這裡的醫療條件不好,在沒有外力幫助的狀況下,原本兩個小時的清除進度需要四個小時,但清除完畢後還需要四個小時長回神經,所以共需要八個小時。星迴報着,同時在秦江的視覺介面上顯示了正在清除的神經位置和清除進度。
秦江看看那纔剛剛開始的進度條,覺得現在自己最好裝睡,把這段最無助的八個小時撐過去,他便閉上眼睛,假裝還在昏迷,卻集中精神小心地傾聽着周圍的一切。
他一靜下來,就聽到不遠處有女人哭泣的聲音,一個年老的男聲無奈地勸道:那有什麼辦法呢?受了這麼重的傷,腦袋上又中槍,你還開了一個小時的車過來找我,人早就死透了,我有什麼辦法?別哭了,想想該怎麼辦吧!
那女人怒道:怎麼辦?我們全都死定了!東哥的地盤人人想要,那些人肯放過我們嗎?
那老年男人低聲道:就是啊,不如我們快快收拾一下,趕緊溜吧!
溜個屁!魯力的人就在外面打得淅瀝嘩啦的,你溜得掉嗎?就算你能溜掉,這幾年你跟着東哥乾的壞事也不少,這裡被發現後,應該夠你在牢裡樂上一輩子的。那女人恨恨地道
該死啊!該死啊!那老頭髮出咖咖的響聲,似乎正在煩躁地走來走去,過了半晌,他的腳步聲走過來,停在秦江的病牀前,他瞪着秦江,突然問道:這男人是誰?該不是你的新姘頭吧?
那女人叫道:放你媽的屁!我鍾雯雖然不乾淨,可也不是給人亂碰的!
我知道你不是隨便賣的!但他是誰?那老頭追問道
那個叫做鍾雯女子沉默了一下,遲疑地說道:我也不知道,我醒過來就看到他了,現場除了他之外,其他人全死了,但他救了我…我看他傷得很重,所以也帶他過來。

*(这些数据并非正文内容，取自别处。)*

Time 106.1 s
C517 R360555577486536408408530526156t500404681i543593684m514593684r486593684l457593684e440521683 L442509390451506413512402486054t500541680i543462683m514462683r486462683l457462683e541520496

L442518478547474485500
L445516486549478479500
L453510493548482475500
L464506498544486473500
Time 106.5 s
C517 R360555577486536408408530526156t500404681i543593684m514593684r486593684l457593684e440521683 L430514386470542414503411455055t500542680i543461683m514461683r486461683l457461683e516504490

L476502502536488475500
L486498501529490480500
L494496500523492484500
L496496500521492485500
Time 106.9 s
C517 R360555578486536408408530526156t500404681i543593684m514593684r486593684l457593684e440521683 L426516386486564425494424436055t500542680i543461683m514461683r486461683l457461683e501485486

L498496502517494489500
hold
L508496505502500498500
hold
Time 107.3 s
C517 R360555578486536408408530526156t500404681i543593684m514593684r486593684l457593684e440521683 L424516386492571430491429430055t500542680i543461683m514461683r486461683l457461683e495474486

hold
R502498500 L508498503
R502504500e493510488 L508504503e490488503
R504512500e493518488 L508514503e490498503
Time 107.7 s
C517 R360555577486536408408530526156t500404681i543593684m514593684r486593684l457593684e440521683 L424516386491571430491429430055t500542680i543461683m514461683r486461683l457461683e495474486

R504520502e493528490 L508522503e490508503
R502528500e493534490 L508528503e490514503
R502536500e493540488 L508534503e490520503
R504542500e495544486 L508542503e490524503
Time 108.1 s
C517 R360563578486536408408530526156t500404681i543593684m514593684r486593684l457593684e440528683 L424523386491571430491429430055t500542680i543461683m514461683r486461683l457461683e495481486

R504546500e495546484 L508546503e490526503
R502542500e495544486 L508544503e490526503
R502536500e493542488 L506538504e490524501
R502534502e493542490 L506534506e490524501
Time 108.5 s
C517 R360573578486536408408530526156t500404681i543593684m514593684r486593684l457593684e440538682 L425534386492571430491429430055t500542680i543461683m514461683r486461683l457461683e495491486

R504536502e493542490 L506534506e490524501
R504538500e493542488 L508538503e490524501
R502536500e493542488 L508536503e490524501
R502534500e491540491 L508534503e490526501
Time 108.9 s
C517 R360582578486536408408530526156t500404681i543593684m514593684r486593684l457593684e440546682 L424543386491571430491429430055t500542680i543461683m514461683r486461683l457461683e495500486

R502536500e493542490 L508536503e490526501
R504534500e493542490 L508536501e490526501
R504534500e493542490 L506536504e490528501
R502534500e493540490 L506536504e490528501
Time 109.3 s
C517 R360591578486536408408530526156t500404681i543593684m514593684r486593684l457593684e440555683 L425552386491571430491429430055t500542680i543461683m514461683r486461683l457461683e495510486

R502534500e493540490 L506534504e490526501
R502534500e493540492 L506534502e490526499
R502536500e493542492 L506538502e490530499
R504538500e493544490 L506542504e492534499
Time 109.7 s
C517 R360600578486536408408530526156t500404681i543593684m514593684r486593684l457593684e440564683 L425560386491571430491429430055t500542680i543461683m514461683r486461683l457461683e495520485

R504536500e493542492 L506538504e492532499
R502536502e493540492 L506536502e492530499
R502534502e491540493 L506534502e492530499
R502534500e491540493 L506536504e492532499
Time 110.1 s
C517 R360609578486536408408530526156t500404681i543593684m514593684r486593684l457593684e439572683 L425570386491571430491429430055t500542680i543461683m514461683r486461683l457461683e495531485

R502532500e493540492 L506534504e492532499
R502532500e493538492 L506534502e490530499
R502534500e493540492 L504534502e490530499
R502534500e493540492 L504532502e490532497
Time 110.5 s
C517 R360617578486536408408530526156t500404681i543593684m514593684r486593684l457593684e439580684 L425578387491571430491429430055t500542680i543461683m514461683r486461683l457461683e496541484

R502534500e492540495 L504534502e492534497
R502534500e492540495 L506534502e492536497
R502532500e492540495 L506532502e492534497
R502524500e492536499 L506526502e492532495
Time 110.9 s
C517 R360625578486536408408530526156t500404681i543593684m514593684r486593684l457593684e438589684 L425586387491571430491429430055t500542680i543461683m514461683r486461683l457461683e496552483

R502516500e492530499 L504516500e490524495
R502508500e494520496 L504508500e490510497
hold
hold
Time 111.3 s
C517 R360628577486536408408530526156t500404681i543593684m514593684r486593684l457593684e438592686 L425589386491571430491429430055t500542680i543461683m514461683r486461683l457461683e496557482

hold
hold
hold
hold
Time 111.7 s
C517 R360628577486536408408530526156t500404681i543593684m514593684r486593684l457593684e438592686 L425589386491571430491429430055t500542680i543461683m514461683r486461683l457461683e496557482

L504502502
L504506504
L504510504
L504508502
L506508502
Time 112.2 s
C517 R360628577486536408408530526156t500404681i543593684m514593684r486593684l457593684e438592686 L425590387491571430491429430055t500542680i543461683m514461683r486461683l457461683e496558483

那老頭想了想說道:你看,他跟東哥的體格差不多,東哥這幾年又比較少露面,假如我們把他的臉型改一下…
鍾雯理解了老頭的意思,懷疑地道:能行嗎?
那老頭搖頭道:難說,他肯定沒有東哥能打,但瞞個幾天,說不定我們就可以從容離開。